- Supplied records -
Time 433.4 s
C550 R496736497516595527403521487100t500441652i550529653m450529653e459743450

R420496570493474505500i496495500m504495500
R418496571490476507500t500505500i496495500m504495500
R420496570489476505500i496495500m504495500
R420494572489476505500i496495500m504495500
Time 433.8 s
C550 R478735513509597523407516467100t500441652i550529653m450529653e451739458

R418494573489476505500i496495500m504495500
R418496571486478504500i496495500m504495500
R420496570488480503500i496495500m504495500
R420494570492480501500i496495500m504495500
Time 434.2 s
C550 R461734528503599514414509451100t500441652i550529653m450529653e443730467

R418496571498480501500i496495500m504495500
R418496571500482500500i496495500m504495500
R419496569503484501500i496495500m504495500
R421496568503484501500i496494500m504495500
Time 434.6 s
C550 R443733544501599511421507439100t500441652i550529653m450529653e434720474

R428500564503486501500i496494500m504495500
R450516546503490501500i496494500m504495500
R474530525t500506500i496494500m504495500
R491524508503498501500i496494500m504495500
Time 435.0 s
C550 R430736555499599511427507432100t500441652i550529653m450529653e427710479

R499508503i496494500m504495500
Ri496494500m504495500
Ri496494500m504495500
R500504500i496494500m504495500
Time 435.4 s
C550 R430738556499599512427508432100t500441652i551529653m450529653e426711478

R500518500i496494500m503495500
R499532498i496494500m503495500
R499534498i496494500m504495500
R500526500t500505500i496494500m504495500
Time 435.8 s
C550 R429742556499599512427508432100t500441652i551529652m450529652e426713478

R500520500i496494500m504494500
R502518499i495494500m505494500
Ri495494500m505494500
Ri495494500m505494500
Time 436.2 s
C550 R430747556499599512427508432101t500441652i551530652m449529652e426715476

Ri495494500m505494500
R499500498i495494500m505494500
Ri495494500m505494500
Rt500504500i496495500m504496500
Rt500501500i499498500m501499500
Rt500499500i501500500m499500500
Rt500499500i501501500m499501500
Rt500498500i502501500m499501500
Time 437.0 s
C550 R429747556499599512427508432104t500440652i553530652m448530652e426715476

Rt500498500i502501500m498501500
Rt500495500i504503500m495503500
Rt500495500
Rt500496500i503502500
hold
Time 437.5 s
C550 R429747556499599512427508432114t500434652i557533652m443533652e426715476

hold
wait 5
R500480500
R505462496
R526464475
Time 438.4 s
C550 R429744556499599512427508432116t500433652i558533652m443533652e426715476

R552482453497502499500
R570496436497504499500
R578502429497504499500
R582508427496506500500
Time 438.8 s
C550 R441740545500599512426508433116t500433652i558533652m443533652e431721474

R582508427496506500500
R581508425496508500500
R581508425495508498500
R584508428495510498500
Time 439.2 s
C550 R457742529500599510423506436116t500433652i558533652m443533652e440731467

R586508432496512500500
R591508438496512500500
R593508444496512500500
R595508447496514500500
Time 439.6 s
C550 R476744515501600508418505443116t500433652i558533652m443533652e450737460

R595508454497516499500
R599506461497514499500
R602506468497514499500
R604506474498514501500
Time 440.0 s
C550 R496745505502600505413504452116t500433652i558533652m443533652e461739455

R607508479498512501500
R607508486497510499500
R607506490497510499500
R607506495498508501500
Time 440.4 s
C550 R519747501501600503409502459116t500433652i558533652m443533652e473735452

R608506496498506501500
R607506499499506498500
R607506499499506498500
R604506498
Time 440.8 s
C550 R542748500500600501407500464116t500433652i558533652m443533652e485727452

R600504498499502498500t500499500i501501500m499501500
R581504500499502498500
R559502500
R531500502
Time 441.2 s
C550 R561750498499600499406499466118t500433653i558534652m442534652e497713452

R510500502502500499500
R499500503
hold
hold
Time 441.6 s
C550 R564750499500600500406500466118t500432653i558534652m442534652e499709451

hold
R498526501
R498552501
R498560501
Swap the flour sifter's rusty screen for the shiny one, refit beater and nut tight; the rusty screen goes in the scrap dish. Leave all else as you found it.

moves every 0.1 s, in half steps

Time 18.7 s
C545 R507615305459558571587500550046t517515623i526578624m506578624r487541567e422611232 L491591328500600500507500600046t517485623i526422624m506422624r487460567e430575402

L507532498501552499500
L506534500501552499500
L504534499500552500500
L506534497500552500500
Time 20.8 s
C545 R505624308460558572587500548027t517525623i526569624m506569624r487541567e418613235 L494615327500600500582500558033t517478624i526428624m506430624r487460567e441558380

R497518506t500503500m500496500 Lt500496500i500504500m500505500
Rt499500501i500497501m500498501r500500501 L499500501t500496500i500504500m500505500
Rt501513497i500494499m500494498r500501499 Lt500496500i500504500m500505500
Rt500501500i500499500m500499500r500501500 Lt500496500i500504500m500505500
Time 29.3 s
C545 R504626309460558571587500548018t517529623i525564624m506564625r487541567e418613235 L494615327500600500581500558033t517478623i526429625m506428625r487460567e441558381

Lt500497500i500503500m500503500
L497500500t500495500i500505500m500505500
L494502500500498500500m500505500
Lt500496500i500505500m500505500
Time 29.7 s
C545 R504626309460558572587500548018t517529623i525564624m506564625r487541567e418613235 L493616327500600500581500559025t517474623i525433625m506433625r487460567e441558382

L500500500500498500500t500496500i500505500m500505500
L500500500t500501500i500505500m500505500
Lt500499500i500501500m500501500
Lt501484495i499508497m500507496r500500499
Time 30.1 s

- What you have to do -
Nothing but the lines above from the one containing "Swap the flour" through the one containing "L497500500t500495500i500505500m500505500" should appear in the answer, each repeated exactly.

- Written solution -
Swap the flour sifter's rusty screen for the shiny one, refit beater and nut tight; the rusty screen goes in the scrap dish. Leave all else as you found it.

moves every 0.1 s, in half steps

Time 18.7 s
C545 R507615305459558571587500550046t517515623i526578624m506578624r487541567e422611232 L491591328500600500507500600046t517485623i526422624m506422624r487460567e430575402

L507532498501552499500
L506534500501552499500
L504534499500552500500
L506534497500552500500
Time 20.8 s
C545 R505624308460558572587500548027t517525623i526569624m506569624r487541567e418613235 L494615327500600500582500558033t517478624i526428624m506430624r487460567e441558380

R497518506t500503500m500496500 Lt500496500i500504500m500505500
Rt499500501i500497501m500498501r500500501 L499500501t500496500i500504500m500505500
Rt501513497i500494499m500494498r500501499 Lt500496500i500504500m500505500
Rt500501500i500499500m500499500r500501500 Lt500496500i500504500m500505500
Time 29.3 s
C545 R504626309460558571587500548018t517529623i525564624m506564625r487541567e418613235 L494615327500600500581500558033t517478623i526429625m506428625r487460567e441558381

Lt500497500i500503500m500503500
L497500500t500495500i500505500m500505500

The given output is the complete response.